И Гришка Сухих, огромный, лохматый, начал сползать с чурбака. А Барин в своем углу вытянул шею и прижал уши — не смог понять, что происходит. Не только Барин, и Устинов содрогнулся — не надо допускать, чтобы Гришка стал на колени: после он ведь это и в самом деле припомнит, жестоко припомнит! Чего в Гришке уже есть, какая злоба, какое упрямство — то уже есть, и колом этого не вышибешь, но чего еще в нем нету — и не надо, чтобы появилось. И Устинов сказал:
— Брось ты, Сухих! Брось, брось! Не нужно такого совсем! Очень даже может быть — мы и вовсе ничего не найдем! Ни капли! Я справедливости для всего мира не найду, ты — для двоих-троих дружков не найдешь ее. Ну и ладно! Ну, и давай искать кажный свое! Я считаю — лучше всё ж таки при жизни искать большое, а не крохотное, с тем и помру. А ты не трогай меня. Руками своими не трогай и коленками тоже!
Сухих с чурбака встал, стукнул головою о жердяной настил, а Барин радостно так, хотя и негромко, шевельнулся и вздохнул. Он понял, что Гришка сейчас уйдет прочь.
Да и Устинов так же понял.
Но Гришка не ушел. Гришка прислонился к стенке, голову свесил, руки сложил на груди и долго так стоял, ждал чего-то. Или чего-то вспоминал…
Потом он шумно вздохнул, со злостью бросил в угол, чуть не в морду Барину, окурок и спросил:
— Никола? А пошто ты не взял за себя Зинаиду? Нонешнюю Панкратову?

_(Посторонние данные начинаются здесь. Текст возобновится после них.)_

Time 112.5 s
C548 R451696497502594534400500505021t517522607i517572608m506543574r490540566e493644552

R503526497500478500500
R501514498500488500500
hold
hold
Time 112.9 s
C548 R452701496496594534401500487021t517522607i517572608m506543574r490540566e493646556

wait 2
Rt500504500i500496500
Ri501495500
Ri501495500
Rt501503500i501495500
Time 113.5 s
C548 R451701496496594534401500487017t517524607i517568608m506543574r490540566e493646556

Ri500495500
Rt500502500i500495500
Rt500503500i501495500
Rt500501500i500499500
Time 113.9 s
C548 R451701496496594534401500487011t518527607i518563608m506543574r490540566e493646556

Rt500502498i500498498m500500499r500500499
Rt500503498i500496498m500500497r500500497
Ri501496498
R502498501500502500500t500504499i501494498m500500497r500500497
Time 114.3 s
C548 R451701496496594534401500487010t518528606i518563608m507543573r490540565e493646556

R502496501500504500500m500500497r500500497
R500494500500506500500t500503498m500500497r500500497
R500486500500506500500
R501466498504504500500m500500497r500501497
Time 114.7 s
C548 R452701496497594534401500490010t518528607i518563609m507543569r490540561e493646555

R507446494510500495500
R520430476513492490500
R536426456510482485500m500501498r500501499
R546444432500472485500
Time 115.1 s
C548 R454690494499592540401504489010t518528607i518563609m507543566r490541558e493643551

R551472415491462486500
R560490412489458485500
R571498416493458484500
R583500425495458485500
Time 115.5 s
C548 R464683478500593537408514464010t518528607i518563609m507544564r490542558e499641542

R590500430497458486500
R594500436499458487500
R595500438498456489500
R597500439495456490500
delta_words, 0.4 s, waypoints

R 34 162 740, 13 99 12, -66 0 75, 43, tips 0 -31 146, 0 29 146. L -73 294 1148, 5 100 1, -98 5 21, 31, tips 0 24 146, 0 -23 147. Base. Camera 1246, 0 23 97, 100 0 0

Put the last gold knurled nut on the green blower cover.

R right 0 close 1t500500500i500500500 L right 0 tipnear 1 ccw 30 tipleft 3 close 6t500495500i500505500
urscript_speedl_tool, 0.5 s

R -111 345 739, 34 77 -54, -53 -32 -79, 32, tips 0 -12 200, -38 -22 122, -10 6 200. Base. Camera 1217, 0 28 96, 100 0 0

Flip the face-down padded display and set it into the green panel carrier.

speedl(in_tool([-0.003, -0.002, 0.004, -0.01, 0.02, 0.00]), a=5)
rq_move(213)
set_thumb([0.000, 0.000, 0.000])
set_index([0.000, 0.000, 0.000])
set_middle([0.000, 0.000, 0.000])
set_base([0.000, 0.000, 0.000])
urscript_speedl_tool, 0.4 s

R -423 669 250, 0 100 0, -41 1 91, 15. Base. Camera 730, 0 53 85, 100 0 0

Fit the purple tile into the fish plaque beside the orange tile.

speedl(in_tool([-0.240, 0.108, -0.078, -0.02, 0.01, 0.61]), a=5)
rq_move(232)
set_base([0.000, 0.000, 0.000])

— Как? — удивился и не понял Устинов. — Не взял, и всё тут. Не было намерения.
— Врешь?!
— И не вру я, и дело вовсе тут не твое — кого я взял, кого — нет!
— Врешь, будто не было твоего намерения?! Признавайся?!
И Гришка от стенки отступил и приблизился к Устинову, а Устинов поверил: «Пожалуй что, быть мне убитому!»
Барин вскочил в углу, припал на задние лапы, на передних у него вздулись мышцы — сейчас и прыгнет сзади на Гришку.
На мгновение какое-то Устинов растерялся: остановить Барина? Или пусть прыгает, самое время прыгать ему?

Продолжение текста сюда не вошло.